Nuovo passo avanti per la promozione della lingua e della cultura italiana nel mondo. Il ministro degli Esteri Antonio Tajani ha firmato oggi insieme a Mario Romano Negri, presidente della Fondazione Fondazione Treccani Cultura, la nuova Convenzione Maeci-Treccani.
La firma è avvenuta a margine dell’evento “Italia-Africa: culture in gioco”, alla presenza anche di Carlo Ossola, presidente dell’Istituto dell’Enciclopedia Italiana Treccani, e di Massimo Bray, direttore generale dell’Istituto.
L’accordo, frutto di un negoziato avviato nel 2023, punta a rafforzare ulteriormente la collaborazione tra la Farnesina e Istituto dell’Enciclopedia Italiana Treccani, da sempre punto di riferimento nella valorizzazione del patrimonio culturale italiano.
Fondata nel 1925 da Giovanni Treccani degli Alfieri e Giovanni Gentile, Treccani rappresenta uno dei principali partner del ministero degli Esteri nelle attività di promozione e diffusione della cultura italiana e della lingua italiana all’estero.
La convenzione consentirà di sostenere la valorizzazione internazionale delle collezioni artistiche italiane e delle eccellenze nazionali, favorendo allo stesso tempo lo sviluppo delle imprese culturali e creative.
Grande attenzione sarà dedicata anche alla diffusione della lingua italiana attraverso la Settimana della Lingua Italiana nel Mondo, iniziativa di cui Treccani è partner ufficiale, e attraverso la nuova Comunità dell’Italofonia lanciata da Tajani nel novembre 2025.
L’intesa guarda inoltre al rafforzamento del dialogo culturale tra Europa e Africa. Un ruolo centrale sarà infatti affidato alle iniziative dell’Istituto per il Dialogo Italia-Africa (Idiaf), il forum di ricerca creato da Treccani e finanziato dalla Farnesina per approfondire le relazioni culturali tra Italia, Europa e continente africano, in linea con gli obiettivi strategici del Piano Mattei.

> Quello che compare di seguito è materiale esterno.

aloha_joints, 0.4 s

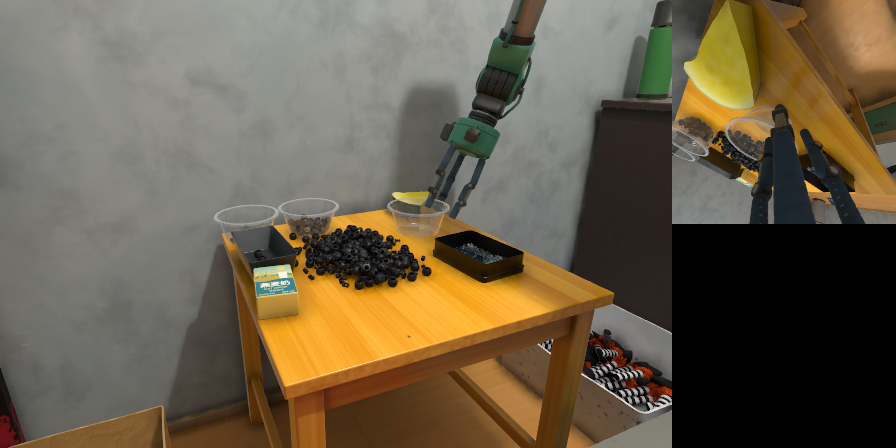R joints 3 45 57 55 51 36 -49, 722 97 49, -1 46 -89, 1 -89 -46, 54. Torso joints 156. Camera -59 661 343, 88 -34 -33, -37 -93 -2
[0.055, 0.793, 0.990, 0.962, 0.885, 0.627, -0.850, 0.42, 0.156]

La nuova convenzione conferma la volontà del governo italiano di investire sempre di più nella diplomazia culturale e nella promozione dell’identità italiana nel mondo, rafforzando il legame con le comunità italiane all’estero e con tutti coloro che guardano alla lingua e alla cultura italiana come strumenti di dialogo e cooperazione internazionale.